ColumnTransformer 在管道中失败并显示 CountVectorizer/HashingVectorizer(多个文本特征)
ColumnTransformer fails with CountVectorizer/HashingVectorizer in a pipeline (multiple textfeatures)
与此问题类似 () 我想在管道中使用 ColumnTransformer
在具有文本功能的列上应用 CountVectorizer/HashingVectorizer
。但是我没有只有一个文本功能,而是多个。如果我传递单个功能(不是列表,就像另一个问题的解决方案中所建议的那样)它工作正常,我该如何为多个做?
numeric_features = ['x0', 'x1', 'y0', 'y1']
categorical_features = []
text_features = ['text_feature', 'another_text_feature']
numeric_transformer = Pipeline(steps=[('scaler', StandardScaler())])
categorical_transformer = Pipeline(steps=[('encoder', OneHotEncoder())])
text_transformer = Pipeline(steps=[('hashing', HashingVectorizer())])

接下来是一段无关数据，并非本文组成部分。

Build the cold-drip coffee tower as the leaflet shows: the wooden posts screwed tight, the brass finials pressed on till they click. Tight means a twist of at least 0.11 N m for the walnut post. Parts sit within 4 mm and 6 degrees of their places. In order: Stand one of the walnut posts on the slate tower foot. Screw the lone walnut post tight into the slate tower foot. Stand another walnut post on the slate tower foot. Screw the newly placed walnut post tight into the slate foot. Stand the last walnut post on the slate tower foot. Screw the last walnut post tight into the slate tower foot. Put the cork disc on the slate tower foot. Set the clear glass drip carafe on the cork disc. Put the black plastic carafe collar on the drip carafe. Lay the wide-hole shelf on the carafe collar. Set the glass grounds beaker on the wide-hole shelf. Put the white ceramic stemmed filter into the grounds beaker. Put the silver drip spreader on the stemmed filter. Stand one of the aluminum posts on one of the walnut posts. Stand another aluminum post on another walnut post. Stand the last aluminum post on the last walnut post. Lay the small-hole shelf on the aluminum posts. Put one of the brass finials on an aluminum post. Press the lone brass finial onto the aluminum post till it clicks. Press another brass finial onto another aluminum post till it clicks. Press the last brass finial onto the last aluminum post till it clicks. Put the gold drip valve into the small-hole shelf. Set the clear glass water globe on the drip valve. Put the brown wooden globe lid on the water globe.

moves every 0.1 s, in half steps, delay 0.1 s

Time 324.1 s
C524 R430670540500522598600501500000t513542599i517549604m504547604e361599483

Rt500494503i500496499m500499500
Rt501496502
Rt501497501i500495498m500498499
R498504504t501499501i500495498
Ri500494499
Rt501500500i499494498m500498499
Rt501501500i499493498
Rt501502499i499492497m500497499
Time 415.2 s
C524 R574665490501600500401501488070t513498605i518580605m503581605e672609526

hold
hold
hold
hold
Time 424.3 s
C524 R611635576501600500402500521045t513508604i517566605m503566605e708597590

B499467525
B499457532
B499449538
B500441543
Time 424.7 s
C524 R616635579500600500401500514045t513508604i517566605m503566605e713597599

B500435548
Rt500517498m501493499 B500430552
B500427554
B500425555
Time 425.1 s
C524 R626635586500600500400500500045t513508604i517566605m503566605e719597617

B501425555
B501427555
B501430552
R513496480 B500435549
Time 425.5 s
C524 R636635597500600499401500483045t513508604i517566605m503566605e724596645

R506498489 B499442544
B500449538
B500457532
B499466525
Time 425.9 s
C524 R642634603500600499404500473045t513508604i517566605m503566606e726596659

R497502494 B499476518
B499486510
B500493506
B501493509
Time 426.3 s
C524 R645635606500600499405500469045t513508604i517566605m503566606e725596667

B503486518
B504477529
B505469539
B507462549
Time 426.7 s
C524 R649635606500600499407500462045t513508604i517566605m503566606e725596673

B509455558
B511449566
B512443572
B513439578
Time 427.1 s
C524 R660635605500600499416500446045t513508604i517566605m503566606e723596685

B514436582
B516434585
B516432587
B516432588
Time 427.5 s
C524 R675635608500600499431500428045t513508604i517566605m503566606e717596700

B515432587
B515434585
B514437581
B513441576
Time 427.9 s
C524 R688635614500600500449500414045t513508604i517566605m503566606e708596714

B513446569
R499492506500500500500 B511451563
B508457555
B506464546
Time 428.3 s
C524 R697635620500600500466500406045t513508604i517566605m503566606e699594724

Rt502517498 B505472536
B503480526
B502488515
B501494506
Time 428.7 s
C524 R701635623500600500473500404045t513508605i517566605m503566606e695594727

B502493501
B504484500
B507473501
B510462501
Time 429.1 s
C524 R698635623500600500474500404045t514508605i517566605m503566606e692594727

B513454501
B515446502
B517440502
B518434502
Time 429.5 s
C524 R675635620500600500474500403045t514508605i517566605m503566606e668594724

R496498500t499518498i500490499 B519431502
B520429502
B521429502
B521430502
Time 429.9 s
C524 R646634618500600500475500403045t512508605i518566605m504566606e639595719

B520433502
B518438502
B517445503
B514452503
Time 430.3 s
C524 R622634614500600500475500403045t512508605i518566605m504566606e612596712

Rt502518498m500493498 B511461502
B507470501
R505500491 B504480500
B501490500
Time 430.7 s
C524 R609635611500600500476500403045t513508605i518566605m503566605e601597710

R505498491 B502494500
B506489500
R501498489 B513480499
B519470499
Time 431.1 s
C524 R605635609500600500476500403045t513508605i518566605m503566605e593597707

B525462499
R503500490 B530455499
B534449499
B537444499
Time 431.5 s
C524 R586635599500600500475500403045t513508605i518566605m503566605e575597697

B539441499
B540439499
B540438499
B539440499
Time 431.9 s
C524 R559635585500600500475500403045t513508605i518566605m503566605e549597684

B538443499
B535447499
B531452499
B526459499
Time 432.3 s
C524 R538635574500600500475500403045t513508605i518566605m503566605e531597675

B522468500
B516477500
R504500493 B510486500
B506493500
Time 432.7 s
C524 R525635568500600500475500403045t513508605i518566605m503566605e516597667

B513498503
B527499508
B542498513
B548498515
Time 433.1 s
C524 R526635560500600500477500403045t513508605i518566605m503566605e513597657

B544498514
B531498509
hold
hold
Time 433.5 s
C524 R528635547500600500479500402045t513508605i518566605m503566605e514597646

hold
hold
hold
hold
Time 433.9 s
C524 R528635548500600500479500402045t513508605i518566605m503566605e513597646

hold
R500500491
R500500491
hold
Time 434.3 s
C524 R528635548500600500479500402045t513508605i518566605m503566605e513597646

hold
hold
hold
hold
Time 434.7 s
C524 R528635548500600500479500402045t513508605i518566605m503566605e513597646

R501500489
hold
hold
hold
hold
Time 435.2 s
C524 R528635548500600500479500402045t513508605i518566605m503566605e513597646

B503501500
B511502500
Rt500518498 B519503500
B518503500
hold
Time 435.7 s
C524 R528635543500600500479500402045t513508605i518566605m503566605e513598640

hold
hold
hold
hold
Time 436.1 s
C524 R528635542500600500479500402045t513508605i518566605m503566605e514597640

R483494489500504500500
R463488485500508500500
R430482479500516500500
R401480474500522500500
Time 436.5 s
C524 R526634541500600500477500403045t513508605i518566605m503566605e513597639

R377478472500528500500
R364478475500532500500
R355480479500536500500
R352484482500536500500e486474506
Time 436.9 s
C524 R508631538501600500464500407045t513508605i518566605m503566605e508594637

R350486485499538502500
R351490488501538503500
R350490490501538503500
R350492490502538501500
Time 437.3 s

preprocessor = ColumnTransformer(transformers=[
('numeric', numeric_transformer, numeric_features),
('categorical', categorical_transformer, categorical_features),
('text', text_transformer, text_features)
])
steps = [('preprocessor', preprocessor),
('clf', SGDClassifier())]
pipeline = Pipeline(steps=steps)
pipeline.fit(X_train, y_train)
只需为每个文本特征使用一个单独的转换器。
preprocessor = ColumnTransformer(transformers=[
('numeric', numeric_transformer, numeric_features),
('categorical', categorical_transformer, categorical_features),
('text', text_transformer, 'text_feature'),
('more_text', text_transformer, 'another_text_feature'),
])
(变压器在拟合过程中被克隆,所以你将有两个单独的 text_transformer
副本,一切都很好。如果你担心像这样指定同一个变压器两次,你总是可以 copy/clone 它在指定 ColumnTransformer
之前手动设置。)
与此问题类似 (ColumnTransformer
在具有文本功能的列上应用 CountVectorizer/HashingVectorizer
。但是我没有只有一个文本功能,而是多个。如果我传递单个功能(不是列表,就像另一个问题的解决方案中所建议的那样)它工作正常,我该如何为多个做?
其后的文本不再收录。